[RFC v3 0/3] adapt clockevents frequencies to mono clock

From: Nicolai Stange
Date: Wed Jul 13 2016 - 09:01:28 EST


This series is a split-off of the arguable and non-x86 related parts
from the "avoid double timer interrupt with nohz and Intel TSC" v2 series
(http://lkml.kernel.org/g/20160710193047.18320-1-nicstange@xxxxxxxxx).

The goal is to make the clockevents core take the dynamic frequency
adjustments of the monotonic clock into account.

My first attempt, [4/4] ("kernel/time/clockevents: compensate for
monotonic clock's dynamic frequency), raised concerns with regard to
performance (way too much "math in the CE programming path"). Thomas
Gleixner asked me to provide an initial patch doing the necessary
adjustments on the clockevents devices' frequencies instead.

Here it is.

Known issues:
- The way the export of the mono and raw clock's ->mult from timekeeping
to clockevents is done is ugly. I'd rather make tk_core non-static. But
for this POC, it's fine.

- The patchset assumes that a clockevent device's ->mult is changed after
registration only through calls to clockevents_update_freq().
For a handful of non-x86 drivers this isn't the case.

- ->min_delta_ns and ->max_delta_ns vs ->mult_mono:
In clockevents_program_event(), we had
delta = min(delta, (int64_t) dev->max_delta_ns);
delta = max(delta, (int64_t) dev->min_delta_ns);
clc = ((unsigned long long) delta * dev->mult) >> dev->shift;
The dev->mult is replaced with the dynamically adjusted dev->mult_mono
by this series. That's problematic since as I understand it, especially
->max_delta_ns is a hard limit preventing the clockevent devices counter
to be programmed with values larger than its width allows for.
If ->mult_mono happens to be only slightly larger than ->mult, the
comparison of delta against the ->mult based ->max_delta_ns can pass
although the final clc might actually be larger than allowed.
I think what we really want to have at this place is a check of clc
against the already present ->min_delta_cycles and ->max_delta_cycles.

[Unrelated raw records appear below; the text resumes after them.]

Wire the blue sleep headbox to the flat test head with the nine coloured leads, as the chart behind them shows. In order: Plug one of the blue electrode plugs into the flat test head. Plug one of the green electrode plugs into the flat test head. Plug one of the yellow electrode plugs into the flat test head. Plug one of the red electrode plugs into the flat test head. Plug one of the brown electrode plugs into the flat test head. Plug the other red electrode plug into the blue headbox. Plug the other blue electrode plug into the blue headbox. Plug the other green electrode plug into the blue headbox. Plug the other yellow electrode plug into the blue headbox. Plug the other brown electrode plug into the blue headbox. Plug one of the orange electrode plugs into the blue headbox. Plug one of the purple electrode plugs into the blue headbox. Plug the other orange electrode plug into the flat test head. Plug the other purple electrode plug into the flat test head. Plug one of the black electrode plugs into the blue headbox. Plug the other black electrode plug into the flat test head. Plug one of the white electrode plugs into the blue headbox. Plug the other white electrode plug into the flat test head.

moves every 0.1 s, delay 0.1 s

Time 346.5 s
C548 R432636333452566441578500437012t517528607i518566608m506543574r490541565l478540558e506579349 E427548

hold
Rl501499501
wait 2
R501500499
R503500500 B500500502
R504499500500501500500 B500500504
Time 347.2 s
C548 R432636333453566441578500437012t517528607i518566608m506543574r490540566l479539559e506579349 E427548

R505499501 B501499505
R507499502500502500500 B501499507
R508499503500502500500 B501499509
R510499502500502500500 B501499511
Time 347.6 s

The problem with this approach is that many drivers (~40) initialize
->min_delta_ns and ->max_delta_ns (typically with clockevent_delta2ns())
but not the ->*_delta_cycles members. My suggestion at this point would
be to convert them. This makes ->max_delta_ns obsolete right away.

->min_delta_ns is still needed in order to set the ->next_event in
clockevents_program_min_delta() though. My claim is that
->min_delta_ns can be safely replaced with 0 in
clockevents_program_min_delta(), i.e. that
dev->next_event = ktime_add_ns(ktime_get(), delta);
can be replaced with
dev->next_event = ktime_get();
Reasoning:
1. ->next_event is consumed only from __clockevents_update_freq():
clockevents_program_event(dev, dev->next_event, false);
2. Either way dev->next_event is set from
clockevents_program_min_delta(), the above clockevents_program_event()
will hit the min limit and thus, reprogram with the min delta again.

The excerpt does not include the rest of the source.